18 marca 2024

Kwietniowe Auranthium

Nie zgadniecie!
Poprzedni, walentynkowy numer specjalny Auranthium cieszył się olbrzymią popularnością. Wydawca odnotował rekordową sprzedaż, a do redakcji napłynęły listy i emaile z licznymi pozytywnymi komentarzami odnośnie porad sercowych znalezionych w czasopiśmie.
Uśmiałem się jak norka.

Zobaczyłam, że jednak nie jest ze mną tak źle.

Te porady otworzyły mi oczy – teraz już wiem, że pokój nie jest jedyną opcją.
…a to tylko niektóre z owych pozytywnych komentarzy Czytelników, których powódź zalała budynek redakcji!
Widząc, jakie poruszenie wywołała możliwość podzielenia się doświadczeniem i przemyśleniami, a także uzyskanie odpowiedzi na dręczące pytania, redakcja postanowiła umieścić sekcję pytań i odpowiedzi również w nadchodzącym, kwietniowym numerze kwartalnika.
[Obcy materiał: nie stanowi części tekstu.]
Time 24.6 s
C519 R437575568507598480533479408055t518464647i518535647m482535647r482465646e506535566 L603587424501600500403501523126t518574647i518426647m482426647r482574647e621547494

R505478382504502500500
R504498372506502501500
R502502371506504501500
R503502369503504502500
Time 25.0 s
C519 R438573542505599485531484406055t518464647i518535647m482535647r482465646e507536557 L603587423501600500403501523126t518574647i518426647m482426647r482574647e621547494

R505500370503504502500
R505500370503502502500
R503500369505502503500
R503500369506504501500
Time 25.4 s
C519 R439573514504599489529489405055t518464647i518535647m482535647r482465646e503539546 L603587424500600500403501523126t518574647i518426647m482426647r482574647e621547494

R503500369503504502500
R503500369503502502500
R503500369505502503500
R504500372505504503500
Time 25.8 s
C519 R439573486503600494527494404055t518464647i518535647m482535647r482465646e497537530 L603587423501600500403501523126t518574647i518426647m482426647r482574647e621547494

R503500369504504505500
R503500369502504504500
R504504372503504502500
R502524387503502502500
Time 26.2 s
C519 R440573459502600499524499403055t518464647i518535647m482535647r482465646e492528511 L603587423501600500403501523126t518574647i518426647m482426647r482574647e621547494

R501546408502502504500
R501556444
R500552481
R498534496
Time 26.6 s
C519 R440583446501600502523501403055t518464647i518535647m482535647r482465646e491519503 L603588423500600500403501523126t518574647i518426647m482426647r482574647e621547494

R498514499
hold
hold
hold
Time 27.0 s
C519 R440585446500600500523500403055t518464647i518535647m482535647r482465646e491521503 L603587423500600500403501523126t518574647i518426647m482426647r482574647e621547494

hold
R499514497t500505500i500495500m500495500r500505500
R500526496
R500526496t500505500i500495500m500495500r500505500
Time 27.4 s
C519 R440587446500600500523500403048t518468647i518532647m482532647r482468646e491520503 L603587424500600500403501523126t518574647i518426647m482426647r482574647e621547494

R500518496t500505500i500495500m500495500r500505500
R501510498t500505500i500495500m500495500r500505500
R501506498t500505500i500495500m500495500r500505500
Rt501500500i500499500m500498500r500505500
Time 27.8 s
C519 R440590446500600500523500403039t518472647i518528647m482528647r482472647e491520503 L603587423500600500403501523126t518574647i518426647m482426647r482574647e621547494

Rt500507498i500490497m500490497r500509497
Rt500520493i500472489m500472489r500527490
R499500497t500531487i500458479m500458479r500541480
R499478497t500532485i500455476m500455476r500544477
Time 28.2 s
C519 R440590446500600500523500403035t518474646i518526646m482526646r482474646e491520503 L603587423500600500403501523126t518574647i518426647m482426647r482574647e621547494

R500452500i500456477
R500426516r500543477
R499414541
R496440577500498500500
Do końca marca będzie można wysyłać do redakcji przeróżne pytania, z którymi borykają się Czytelnicy, zaś do połowy kwietnia będzie można przesyłać odpowiedzi na nie. Redakcja Auranthium postanowiła też, że dobrym pomysłem może być przekazanie pióra Czytelnikom, toteż jeśli ktoś chciałby, by jego tekst pojawił się w najbliższym numerze, może również przesłać go do redakcji, by został opublikowany. To teraz podsumujmy:

Zasady Eventu

Pytania i odpowiedzi

  1. Przygotowałyśmy dla Was parę pytań, napisanych przez czytelników Auranthium.
  2. Możecie również przesyłać własne pytania, napisane albo przez jedną z Waszych postaci, albo wymyślone tak po prostu.
  3. Na przesłanie pytań macie czas do 7.04.
  4. Dla odmiany do 21.04 możecie napisać odpowiedzi na dane pytanie, tak jakby odpisywała na nie jedna z Waszych postaci.
  5. Całość powinna wyglądać mniej więcej tak:
    Pytanie: Moja córka kończy niedługo dziesięć lat i chciałabym zorganizować dla niej wspaniałe przyjęcie urodzinowe, ale nie wiem, jak się do tego zabrać. I jaki prezent powinnam rozważyć?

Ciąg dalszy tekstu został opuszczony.